There isn’t much time left.  School is ending soon.  I had hoped to be further along in his recovery from  anxiety and depression. I just have to take it as it comes.  I would prefer things to be more planned.  I’m not able to plan too much as I have to rely on other people. (doctors/therapists)

I did send some flowers to E’s case manager/teacher.  She has been super helpful. I have always been amazed how accommodating the school has been.  It is a complete difference from my experience with his elementary school. I’m really grateful that they have been so accommodating.  The stress would have been so much greater than if they were not helpful.

I have also made the decision to break ties with E’s old therapist and have gotten him a new one.  I told my son the new therapist is closer to home.

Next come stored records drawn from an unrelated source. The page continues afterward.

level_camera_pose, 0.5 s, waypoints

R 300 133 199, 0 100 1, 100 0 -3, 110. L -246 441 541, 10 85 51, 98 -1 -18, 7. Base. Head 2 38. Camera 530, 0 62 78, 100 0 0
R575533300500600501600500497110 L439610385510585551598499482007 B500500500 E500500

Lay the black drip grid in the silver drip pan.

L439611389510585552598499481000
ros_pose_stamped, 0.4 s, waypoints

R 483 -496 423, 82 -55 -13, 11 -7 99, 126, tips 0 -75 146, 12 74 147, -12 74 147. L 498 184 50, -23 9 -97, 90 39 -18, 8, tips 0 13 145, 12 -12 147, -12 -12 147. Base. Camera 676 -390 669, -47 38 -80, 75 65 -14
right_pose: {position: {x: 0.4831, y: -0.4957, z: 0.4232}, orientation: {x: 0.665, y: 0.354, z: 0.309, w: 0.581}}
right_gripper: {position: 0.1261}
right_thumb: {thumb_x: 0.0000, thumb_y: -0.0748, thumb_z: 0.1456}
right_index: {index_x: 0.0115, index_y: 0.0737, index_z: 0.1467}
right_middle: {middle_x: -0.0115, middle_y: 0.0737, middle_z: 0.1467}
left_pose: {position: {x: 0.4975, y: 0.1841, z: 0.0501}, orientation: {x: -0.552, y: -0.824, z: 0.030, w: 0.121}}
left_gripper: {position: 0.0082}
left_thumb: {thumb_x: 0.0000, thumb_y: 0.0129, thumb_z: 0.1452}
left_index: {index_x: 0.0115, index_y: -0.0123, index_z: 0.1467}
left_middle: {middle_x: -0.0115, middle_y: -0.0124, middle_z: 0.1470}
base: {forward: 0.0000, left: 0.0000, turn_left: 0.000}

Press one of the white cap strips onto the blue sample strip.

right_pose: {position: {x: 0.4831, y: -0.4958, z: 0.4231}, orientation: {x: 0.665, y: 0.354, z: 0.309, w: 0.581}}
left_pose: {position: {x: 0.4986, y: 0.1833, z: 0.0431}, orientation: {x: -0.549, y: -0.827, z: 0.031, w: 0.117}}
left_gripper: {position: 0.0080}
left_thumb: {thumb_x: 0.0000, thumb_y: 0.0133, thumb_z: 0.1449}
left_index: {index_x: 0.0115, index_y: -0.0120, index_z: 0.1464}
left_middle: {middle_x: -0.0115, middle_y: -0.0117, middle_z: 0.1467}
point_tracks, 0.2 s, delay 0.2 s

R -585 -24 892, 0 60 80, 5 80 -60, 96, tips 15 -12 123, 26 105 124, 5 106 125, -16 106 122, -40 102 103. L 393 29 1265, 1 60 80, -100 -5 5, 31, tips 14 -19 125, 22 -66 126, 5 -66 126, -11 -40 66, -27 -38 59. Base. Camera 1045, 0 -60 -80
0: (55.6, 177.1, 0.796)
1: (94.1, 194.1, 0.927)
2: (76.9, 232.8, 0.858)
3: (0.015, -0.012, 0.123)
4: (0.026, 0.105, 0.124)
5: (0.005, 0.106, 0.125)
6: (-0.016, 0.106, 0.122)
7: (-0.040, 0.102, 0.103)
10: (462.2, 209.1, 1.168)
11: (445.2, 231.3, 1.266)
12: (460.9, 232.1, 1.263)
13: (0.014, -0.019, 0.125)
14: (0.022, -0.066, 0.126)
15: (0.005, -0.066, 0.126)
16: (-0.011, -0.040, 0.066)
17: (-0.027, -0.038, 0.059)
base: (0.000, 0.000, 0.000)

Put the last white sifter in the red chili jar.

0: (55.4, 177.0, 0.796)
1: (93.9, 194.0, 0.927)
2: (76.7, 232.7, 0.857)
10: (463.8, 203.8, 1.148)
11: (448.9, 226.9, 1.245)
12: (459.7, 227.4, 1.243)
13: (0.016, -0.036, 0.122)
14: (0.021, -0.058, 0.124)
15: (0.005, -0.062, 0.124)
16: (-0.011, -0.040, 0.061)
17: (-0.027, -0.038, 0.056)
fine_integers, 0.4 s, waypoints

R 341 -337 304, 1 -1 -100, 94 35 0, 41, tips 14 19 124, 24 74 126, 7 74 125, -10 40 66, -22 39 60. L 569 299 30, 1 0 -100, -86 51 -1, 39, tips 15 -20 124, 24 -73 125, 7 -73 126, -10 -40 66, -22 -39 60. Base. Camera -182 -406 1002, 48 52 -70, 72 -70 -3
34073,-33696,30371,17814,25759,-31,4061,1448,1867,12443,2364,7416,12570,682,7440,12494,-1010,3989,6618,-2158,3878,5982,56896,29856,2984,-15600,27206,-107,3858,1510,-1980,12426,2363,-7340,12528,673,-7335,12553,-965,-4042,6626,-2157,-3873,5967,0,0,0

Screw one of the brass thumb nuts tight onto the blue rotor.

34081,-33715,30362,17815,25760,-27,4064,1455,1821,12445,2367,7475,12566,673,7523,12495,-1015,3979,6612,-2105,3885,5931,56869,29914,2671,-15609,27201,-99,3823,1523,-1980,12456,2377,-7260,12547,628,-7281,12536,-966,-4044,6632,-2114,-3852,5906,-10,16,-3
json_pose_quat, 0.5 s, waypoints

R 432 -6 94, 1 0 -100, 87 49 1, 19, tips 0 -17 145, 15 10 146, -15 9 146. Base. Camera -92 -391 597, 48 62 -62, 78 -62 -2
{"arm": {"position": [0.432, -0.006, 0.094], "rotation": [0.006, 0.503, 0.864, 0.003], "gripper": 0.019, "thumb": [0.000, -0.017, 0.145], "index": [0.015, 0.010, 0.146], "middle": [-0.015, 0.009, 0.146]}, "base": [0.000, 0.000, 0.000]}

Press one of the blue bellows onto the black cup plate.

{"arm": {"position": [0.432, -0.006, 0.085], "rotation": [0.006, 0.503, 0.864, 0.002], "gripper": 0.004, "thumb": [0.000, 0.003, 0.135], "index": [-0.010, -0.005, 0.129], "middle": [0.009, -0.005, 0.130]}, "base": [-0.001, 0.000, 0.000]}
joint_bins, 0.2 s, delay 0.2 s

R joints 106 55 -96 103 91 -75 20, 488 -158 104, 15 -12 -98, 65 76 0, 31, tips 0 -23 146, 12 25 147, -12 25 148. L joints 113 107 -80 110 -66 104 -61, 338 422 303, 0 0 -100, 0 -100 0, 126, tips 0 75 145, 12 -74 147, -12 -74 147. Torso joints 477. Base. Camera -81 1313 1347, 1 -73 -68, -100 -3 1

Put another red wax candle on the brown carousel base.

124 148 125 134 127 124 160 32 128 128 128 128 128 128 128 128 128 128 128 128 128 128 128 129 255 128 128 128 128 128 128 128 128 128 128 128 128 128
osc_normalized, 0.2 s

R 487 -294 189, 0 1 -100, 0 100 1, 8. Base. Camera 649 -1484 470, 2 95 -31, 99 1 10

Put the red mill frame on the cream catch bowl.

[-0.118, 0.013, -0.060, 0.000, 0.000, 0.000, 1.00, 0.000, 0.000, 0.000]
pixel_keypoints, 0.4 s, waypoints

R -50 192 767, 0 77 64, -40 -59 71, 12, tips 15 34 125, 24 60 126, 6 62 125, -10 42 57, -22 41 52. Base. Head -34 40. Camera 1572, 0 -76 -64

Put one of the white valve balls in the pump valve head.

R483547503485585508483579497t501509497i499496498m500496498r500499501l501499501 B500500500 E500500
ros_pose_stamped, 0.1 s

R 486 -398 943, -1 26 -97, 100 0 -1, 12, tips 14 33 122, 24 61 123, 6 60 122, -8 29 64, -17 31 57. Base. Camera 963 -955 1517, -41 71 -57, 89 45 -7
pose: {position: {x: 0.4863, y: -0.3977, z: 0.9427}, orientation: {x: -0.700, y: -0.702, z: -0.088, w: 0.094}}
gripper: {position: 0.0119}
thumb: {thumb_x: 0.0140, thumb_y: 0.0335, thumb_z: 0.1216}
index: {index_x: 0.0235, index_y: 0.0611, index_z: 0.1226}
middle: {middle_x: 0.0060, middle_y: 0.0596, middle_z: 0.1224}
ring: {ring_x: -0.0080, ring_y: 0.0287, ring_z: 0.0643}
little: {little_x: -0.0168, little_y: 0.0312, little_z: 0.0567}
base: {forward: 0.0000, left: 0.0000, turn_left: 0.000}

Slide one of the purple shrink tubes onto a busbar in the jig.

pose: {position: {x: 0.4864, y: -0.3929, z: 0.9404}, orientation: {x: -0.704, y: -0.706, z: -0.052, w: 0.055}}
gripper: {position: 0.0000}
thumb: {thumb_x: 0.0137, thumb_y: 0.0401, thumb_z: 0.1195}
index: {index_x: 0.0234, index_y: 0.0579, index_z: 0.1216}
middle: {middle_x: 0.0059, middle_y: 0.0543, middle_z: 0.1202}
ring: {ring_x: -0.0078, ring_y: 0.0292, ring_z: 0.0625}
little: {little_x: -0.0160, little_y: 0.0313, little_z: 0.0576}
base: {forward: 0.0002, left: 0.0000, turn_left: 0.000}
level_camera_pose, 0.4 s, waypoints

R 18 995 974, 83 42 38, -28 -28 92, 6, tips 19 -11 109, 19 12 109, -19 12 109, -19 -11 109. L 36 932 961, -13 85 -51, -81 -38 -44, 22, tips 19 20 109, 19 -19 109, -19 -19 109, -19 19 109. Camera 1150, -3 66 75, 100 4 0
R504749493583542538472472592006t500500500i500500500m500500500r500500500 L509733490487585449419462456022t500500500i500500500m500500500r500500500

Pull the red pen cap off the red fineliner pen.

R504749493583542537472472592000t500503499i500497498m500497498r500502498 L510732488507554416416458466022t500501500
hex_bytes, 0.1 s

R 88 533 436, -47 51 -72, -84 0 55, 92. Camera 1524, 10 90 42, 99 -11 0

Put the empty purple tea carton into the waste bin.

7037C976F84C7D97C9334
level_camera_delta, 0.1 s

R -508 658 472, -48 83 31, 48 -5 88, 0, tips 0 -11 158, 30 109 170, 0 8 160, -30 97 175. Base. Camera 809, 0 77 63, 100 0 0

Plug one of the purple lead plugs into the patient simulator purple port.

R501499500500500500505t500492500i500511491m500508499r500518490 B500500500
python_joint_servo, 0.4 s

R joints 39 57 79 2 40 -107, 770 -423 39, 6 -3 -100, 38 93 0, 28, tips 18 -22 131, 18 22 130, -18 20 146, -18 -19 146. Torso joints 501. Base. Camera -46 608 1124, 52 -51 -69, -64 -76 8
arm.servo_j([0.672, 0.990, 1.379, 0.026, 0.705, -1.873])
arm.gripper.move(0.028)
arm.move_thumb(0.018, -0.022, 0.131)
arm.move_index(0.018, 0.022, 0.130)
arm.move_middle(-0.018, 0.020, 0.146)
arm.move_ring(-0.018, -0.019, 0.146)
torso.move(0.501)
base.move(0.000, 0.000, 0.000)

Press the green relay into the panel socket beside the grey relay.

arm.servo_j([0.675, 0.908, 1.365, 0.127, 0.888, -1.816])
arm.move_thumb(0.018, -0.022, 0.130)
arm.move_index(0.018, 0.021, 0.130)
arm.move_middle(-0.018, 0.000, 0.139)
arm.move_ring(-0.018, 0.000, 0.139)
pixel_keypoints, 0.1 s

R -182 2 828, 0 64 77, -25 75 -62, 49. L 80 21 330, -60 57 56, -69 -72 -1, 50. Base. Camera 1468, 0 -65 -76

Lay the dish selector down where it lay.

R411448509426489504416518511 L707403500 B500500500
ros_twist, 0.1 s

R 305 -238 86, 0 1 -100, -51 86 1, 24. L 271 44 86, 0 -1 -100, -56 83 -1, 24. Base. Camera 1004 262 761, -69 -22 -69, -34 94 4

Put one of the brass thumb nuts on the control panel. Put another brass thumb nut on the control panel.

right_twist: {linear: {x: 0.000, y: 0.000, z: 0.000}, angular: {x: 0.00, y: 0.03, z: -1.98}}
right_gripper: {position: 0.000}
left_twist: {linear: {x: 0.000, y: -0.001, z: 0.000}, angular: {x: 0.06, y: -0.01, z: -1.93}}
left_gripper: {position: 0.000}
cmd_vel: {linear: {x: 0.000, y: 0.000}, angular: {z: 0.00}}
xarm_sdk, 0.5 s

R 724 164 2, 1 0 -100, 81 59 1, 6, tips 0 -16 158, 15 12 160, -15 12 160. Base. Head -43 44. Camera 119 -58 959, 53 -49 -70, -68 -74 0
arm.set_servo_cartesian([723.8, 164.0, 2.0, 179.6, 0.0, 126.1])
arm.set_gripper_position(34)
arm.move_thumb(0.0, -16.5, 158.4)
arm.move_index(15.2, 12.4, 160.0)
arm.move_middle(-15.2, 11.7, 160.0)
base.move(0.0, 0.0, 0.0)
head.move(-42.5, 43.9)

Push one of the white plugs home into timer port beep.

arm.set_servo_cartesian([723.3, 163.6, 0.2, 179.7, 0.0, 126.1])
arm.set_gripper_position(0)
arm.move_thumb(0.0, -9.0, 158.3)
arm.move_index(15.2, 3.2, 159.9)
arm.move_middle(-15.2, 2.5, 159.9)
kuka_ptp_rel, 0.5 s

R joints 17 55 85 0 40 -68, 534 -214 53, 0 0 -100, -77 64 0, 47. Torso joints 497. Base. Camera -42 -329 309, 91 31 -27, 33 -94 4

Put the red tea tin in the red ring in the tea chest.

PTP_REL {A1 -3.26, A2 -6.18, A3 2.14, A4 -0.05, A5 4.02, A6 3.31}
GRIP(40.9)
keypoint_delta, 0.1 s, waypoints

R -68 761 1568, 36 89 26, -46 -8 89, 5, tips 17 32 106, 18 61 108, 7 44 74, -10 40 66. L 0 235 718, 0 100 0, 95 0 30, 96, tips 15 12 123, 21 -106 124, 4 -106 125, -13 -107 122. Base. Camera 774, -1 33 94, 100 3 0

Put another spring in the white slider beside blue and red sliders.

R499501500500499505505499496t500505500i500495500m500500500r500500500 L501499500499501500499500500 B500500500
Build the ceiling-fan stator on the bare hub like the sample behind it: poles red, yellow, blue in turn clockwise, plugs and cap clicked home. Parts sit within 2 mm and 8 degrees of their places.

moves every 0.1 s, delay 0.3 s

Which is true, but not the main reason.  We really have to see more concrete effort.  It has been months and he has gotten worse. I have high hopes for this new therapist. It will take E awhile to warm up to them.

I have also arranged tutoring for E this summer.  So he will be caught up academically by next year.  We also went back to see his old Psychiatrist.  The Psychiatrist said he would increase E’s medication slightly but he is concerned that he hasn’t made any progress.  So I told him about the new therapist and other things.  I also created a plan to help him for the summer.  I am hoping that it will help him overcome his anxiety and depression.  I am hoping he can make it next year.  I only have 3 months to help him.

There are so many things that I need to do in regards to E. I can only do so many things at once.  The big thing is to get him in control of his anxiety and depression.  After that is done I can address other things.